Orbit through L4 and L5 I was reading the Wikipedia article on Lagrangian points and doing the requisite wiki walk through the various quasi-satellites of Earth when a question occurred to me:

Could there be a stable or Lissajous orbit around the minor body perpendicular to the ecliptic that passes through or near L4 and L5?

 A: The answer is NO, such an orbit is not possible.
There's horseshoe orbits. These can be made arbitrarily thin, but have to have some thickness to be horseshoe. Therefore, passing exactly through $L_4$ and $L_5$ is not an option, but "close to" is certainly possible.  
Horseshoe orbits are co-planar with the minor body. You asked for orbits perpendicular to the ecliptic. At first glance, this would indeed seem possible; when ignoring third-body effects, I can certainly imagine a point mass orbiting the main body in an elliptic orbit, which has the same orbital period as the minor body, where the close approach would make it pass through $L_5$ and $L_4$ (in that order) and the far pass would consume the rest of the orbital period.
The time required for $L_4$ to move directly opposite $L_5$ at time $t$ is simply $\ T/6$ (since 60$^\circ = 360^\circ/6$, with $T$ the orbital period), meaning that the time between the object's pericentre passage and true anomaly 90$^\circ$ must equal $\ T/12$. 
These two requirements (a fixed $T$ and fixed time between pericentre passage and true anomaly 90$^\circ$) already fully constrain the shape and size of the orbit. There is however a third requirement, namely, that the distance between the point mass and the main body equals the orbital radius of the minor body when it passes the ecliptic (otherwise, it wouldn't pass through $L_{4,5}$). This means the orbit is over-constrained, and therefore, probably impossible. 
Let's get our hands dirty. Given a two-body system in circular orbit,


*

*$M_0$ the central mass. Define $GM_0 = \mu_0$.
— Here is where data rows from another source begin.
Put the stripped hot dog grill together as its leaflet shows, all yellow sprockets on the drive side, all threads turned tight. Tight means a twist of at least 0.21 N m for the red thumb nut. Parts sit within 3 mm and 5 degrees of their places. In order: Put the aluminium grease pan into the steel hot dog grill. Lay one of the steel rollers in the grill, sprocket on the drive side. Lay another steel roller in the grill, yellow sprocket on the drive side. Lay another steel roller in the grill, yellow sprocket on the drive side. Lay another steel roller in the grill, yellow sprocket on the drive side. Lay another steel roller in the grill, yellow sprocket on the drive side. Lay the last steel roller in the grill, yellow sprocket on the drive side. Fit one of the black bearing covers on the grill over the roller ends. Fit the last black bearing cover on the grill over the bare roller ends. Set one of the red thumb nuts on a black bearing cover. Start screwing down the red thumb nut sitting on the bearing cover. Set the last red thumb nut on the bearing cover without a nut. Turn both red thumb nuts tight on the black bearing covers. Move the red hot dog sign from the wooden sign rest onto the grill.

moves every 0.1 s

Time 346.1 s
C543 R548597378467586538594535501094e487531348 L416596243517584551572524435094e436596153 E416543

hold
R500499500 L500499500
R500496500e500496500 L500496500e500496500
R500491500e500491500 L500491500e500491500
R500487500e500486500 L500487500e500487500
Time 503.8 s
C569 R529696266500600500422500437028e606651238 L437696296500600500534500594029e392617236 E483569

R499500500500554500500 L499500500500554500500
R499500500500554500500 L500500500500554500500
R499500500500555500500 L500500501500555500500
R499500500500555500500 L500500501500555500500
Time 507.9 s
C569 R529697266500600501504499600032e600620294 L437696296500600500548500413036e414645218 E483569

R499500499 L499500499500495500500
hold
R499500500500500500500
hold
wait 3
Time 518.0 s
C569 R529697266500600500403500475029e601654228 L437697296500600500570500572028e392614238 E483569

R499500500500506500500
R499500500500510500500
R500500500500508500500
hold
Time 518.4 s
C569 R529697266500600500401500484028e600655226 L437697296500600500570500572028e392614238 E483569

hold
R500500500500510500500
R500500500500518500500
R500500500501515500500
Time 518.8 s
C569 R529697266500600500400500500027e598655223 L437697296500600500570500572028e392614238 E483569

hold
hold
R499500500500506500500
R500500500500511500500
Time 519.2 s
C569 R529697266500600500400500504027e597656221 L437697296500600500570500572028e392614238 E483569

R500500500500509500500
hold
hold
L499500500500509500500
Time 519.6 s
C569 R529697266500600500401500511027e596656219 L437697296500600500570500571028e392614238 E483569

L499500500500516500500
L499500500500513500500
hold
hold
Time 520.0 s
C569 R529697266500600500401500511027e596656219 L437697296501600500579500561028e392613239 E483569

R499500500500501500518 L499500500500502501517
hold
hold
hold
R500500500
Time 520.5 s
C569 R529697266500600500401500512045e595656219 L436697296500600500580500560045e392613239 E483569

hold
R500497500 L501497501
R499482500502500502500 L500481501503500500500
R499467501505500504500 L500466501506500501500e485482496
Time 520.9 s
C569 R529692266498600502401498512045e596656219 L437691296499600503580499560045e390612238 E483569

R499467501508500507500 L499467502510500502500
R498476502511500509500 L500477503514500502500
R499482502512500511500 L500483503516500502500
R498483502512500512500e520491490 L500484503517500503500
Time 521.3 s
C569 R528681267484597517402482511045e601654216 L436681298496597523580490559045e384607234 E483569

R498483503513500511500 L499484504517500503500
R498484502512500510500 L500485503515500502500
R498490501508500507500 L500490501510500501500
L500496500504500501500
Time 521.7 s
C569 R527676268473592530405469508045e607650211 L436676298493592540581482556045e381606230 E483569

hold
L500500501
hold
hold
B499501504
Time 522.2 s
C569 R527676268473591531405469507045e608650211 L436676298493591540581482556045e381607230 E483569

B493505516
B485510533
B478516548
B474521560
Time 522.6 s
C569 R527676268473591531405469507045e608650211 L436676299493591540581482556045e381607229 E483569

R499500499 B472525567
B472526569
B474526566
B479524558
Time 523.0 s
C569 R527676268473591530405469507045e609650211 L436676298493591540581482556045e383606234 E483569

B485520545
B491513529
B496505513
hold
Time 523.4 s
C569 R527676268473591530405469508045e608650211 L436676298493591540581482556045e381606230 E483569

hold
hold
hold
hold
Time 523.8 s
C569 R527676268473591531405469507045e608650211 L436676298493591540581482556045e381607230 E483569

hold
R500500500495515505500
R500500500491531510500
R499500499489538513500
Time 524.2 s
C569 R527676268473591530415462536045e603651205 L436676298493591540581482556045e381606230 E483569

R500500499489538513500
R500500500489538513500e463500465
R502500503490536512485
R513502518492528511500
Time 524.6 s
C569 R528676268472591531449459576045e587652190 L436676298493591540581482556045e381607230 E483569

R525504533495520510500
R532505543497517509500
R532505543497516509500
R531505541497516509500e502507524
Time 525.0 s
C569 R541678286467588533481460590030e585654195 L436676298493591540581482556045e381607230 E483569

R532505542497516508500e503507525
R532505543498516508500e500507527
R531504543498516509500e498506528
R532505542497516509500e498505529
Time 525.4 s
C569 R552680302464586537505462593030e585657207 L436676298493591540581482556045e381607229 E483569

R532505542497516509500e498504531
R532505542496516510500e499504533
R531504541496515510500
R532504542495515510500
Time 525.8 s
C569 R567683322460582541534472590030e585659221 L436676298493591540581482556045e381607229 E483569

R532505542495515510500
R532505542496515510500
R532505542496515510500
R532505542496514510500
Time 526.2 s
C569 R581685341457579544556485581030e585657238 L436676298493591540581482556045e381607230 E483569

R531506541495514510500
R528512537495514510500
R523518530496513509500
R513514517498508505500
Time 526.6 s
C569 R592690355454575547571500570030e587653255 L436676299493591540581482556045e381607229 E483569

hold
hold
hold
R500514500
*$M_1$ the minor mass, with $M_1 \ll M_0$.

*$T_S$ the orbital period of the system

*$a_S$ the orbital radius


The orbital period $T$ of the orbit through $L_4$ and $L_5$ perpendicular to the orbital plane of the 2-body system must be equal to $T_S$, so
$$
T = T_S\\
2\pi \sqrt{\frac{a^3}{\mu_0}} = 2\pi \sqrt{\frac{a_S^3}{\mu_0}} \\
a = a_S
$$
so we know that the semi-major axis must be equal to the orbital radius of the 2-body system. For any orbit in a 2-body context, the following polar equation applies: 
$$ 
r = \frac{a\left(1-e^2\right)}{1 + e\cos(\theta)}
$$
with $r$ the distance, $a$ the semi-major axis, $e$ the eccentricity, and $\theta$ the true anomaly. For our out-of-plane orbit, we know that it should cross the orbit of $M_1$ at $\theta = \pi/2$. Substituting this into this equation, and using the fact that and the fact that $a = a_S$ results in 
$$ 
r_{\theta=\pi/2} = a_S\left(1-e^2\right)
$$
but at that point, the distance must equal the orbital radius, $a_S$, 
$$
a_S = a_S\left(1-e^2\right)  
$$
which is only possible if $e=0$ (circular orbit). But since our out-of-plane orbit is not circular (as per the requirement $\theta = \pi/2$ when $t= T/12$ and not $t=T/4$, which is true for circular orbits), we have reached an impossibility. 
(I continued a bit to determine what $e$ should be. You can only find it numerically; I found $e \approx 0.5533$).
So in summary: I think those horseshoe orbits are the closest you'll be able to get to what you asked for.